May 27, 2025

LWKD: Week Ending May 25, 2025

Week Ending May 25, 2025

Developer News

The Program Committee is now accepting applications for the Maintainer Summit North America 2025. Share your interest in joining the committee before Monday, July 7th.

Release Schedule

Next Deadline: PRR Freeze, June 12th

The Release Cycle for 1.34 has started, and the release team is actively collecting enhancements. SIG Leads should discuss enhancements and add the lead-opted-in label for KEPs going into v1.34.

Featured PRs

131842: Add metrics for compatibility version

This PR adds alpha metrics for binary, emulation, and minimum compatibility versions in componentGlobalsRegistry, exposed via Prometheus in kube-apiserver, scheduler, and controller-manager for observability of version negotiation. It introduces an AddMetrics method that publishes the binary version, emulation version, and minimum compatibility version of each component as Prometheus gauge metrics.
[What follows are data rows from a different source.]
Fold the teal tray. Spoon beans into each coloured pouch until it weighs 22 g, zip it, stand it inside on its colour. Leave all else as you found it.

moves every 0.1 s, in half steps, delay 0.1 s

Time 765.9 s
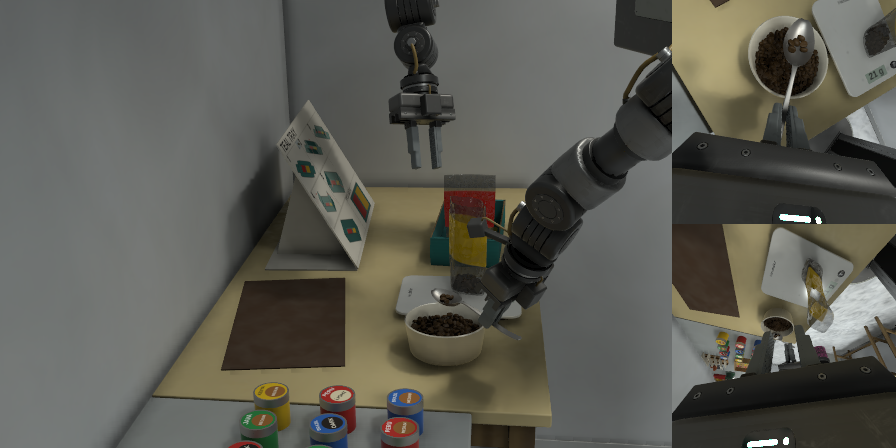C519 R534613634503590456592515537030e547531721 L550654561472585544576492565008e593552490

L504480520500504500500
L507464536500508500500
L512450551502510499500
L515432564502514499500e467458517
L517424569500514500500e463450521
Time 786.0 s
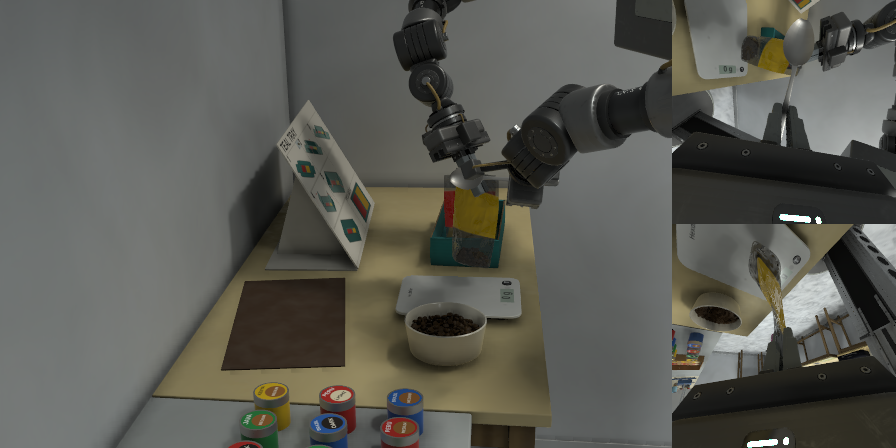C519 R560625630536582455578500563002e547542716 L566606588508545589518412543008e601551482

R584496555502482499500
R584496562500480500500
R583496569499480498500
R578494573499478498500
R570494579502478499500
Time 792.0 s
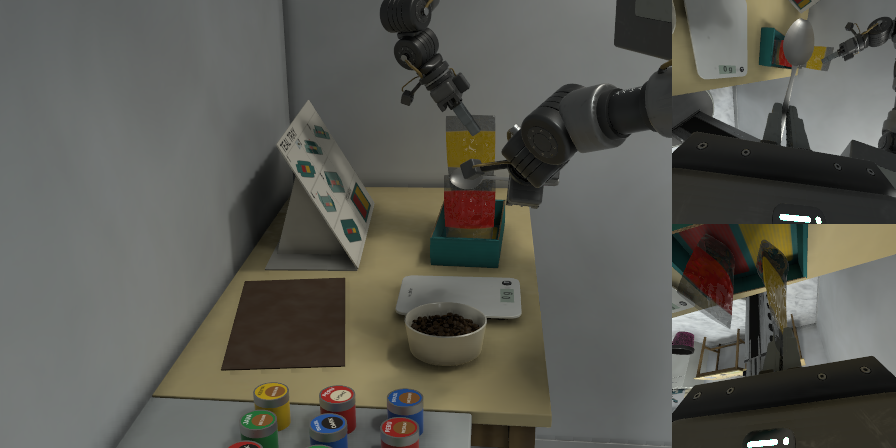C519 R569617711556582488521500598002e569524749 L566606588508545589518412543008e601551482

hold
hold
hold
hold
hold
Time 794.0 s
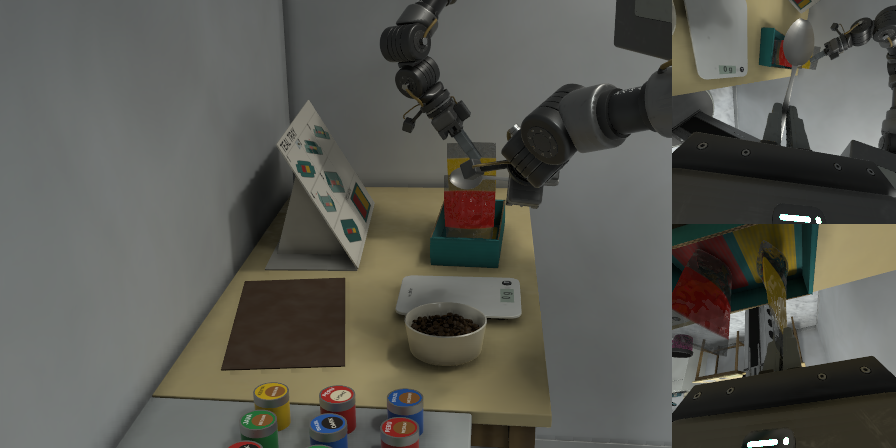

Users can now monitor version negotiation for kube-apiserver, scheduler, and controller-manager using these metrics.

128748: feat: introduce pInfo.UnschedulableCount to make the backoff calculation more appropriate

This PR updates the scheduler to separate scheduling failures caused by plugin rejections from those caused by internal errors. It introduces UnschedulableCount to track only plugin-based rejections, ensuring that transient errors like API failures or network issues do not increase backoff time unfairly. This change improves scheduling fairness and responsiveness under cluster instability.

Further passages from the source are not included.